Командующий эскадры шел, приложив руку к своей фуражке, от неожиданности остановился и, постояв в растерянности какое-то мгновение, протянул нахалу(по-другому и не скажешь) руку. Поздоровавшись, стажер молча вернулся в строй. А адмирал, вскинув руку к фуражке, двинулся дальше. Над палубой, над строем матросов и офицеров повисла напряженная тишина. Чем все закончится?
— Откуда на вашем корабле это огородное пугало взялось? — не скрывая раздражения, спросил адмирал после парадной церемонии.
— Из Беларуси, товарищ адмирал, стажируется у нас, — оправдывался командир корабля. — Командировка у него такая. Творческая. Изучает флотскую жизнь, как он сказал. Так и в его предписании значится.
— Немедленно списать на берег, — приказал, как отрезал, адмирал. — Нечего таким недотепам делать на военном корабле. Пусть с рыбаками в море ходит, там романтику ищет. Больше пользы будет.
Не знаю, рассказывал ли кому Анатоль об этом озорстве (а иначе такое и не назовешь) и надолго ли задержался он в той «морской командировке», но вернулся он с Севера с циклом новых стихов: «Мора», «Мыс жадання», «Марскія кулікі», «Акіянна», «Белая кніга», «Халоднае і цёплае цячэнне», «Падлодка не ўсплыла.». Как видим, улов солидный, и я бы сказал, очень серьезный!
Конечно, никто — ни суровый адмирал, ни корабельная команда, кто был свидетелем той безрассудной выходки молодого поэта в матросской робе, его стихов не читал, но наверняка надолго запомнил тот неуставной курьез. Ну а если кто и вспомнил, то не иначе как с теплой улыбкой.
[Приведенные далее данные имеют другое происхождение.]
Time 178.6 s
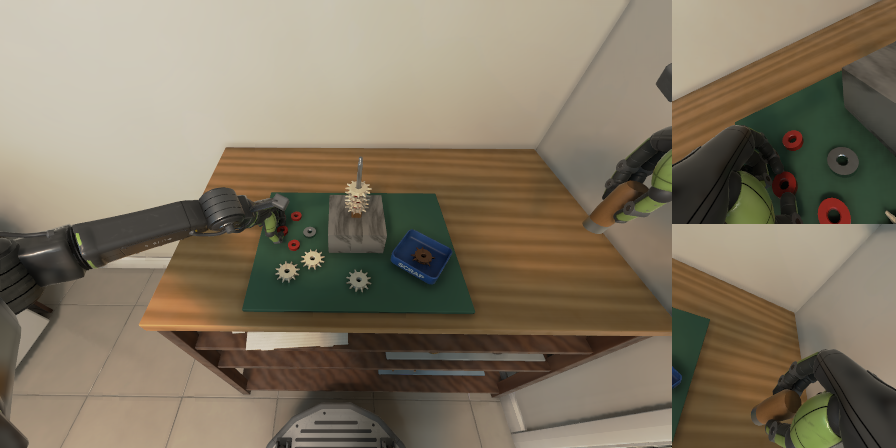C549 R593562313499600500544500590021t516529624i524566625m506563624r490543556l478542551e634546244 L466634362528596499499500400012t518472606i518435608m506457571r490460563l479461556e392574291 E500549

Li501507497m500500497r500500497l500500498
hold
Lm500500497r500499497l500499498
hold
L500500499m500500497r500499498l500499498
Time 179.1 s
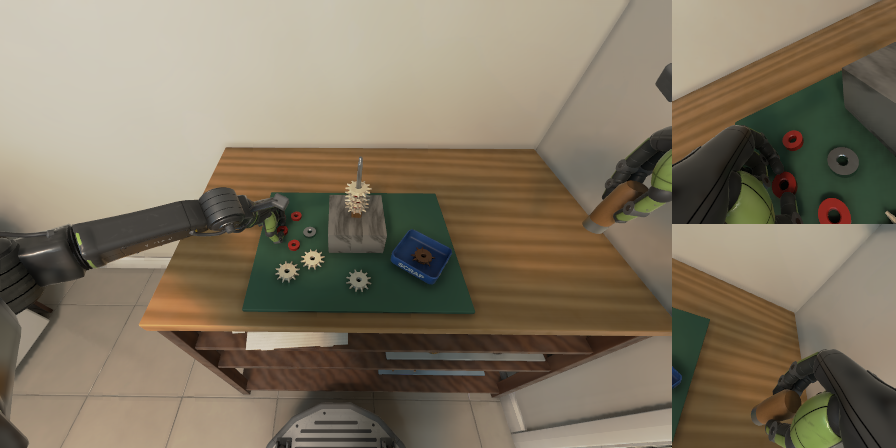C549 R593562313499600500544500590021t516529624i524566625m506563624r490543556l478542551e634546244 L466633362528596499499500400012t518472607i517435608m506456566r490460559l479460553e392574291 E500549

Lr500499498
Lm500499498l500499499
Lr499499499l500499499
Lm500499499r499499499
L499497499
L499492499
Да и сам Анатоль, если судить по его стихам, по искренности и глубине их, до конца дней своих оставался влюбленным в далекий северный край, который навсегда оставил след в его сердце неповторимой красотой, всем тем, что завораживает, притягивает: «А ёсць, а ёсць туга па поўначы, // Адкуль вярнуўся без рубля, // Дзе аддаваў сябе не помнячы,// Баркасам, чайкам, караблям.»
Нисколько не сомневаюсь, если бы начальство прочитало хотя бы одно-два стихотворения из его лирического «арсенала», оно бы, уверен, простило Анатолю его корабельный «грех» — нарушение уставной субординации, и никто не подумал бы отдать приказ о списании поэта, неуправляемого стажера, на берег.
Почему Анатоль пошел на такой своевольный поступок, не знаю, объяснить непросто. Он понятен был только ему, а для нас — загадка. Тем более, не такая и трагичная, а с привкусом юмора, что способствует хорошему настроению. Но можно все объяснить, зная его ершистость, неприятие парадной суеты, официоза, которые часто принижают человека, выглядят парадно-издевательскими, особенно в отношении более слабых и ниже по чину и званию. Он не любил кланяться, снимать шапку перед чиновниками высокого ранга — кто бы это ни был.
«Пяцьдзесят працэнтаў рызыкі»
Если верить преданиям греков, античный герой Одиссей очень любил далекие путешествия, был непоседливого нрава. Словно в подтверждение этому, Анатоль написал: «З нас таксама, напэўна, хлопцы, // Кожны крышачку Адысей». Сложно предположить, кого конкретно он имел в виду, но самого его неудержимо тянуло в путешествия. И путешествовал! Казалось, он постоянно был в дороге, далекой или близкой. Выбирался тихо, без отчаянного крика и рыданий, которые устраивала мифическому Одиссею его суженая Пенелопа.
Но приходит время для раздумий, желание отдохнуть от странствий, чтобы сосредоточиться, глубже осознать, дать жизнь увиденному, приобретенному среди людей и природы. Подобное случилось и с Анатолем: снова захотелось попробовать «редакторского хлеба», «повариться в котле» журналистских забот, примириться с дисциплиной и порядком, которые ожидали его там. Как раз в это время освободилось место сотрудника литературного отдела в редакции «Піянер Беларусі» (позже «Раніца»). Анатоля приняли в коллективе по-дружески, доброжелательно, тепло: его литературный талант был известен всем. Редакция находилась под одной крышей с «Бярозкай». Их разделял только коридор, поэтому мы встречались с Анатолем почти каждый день. То я заходил к нему, то он к нам. Иногда по каким-то редакционным делам, а порой просто так, чтобы поговорить, поделиться всякими новостями.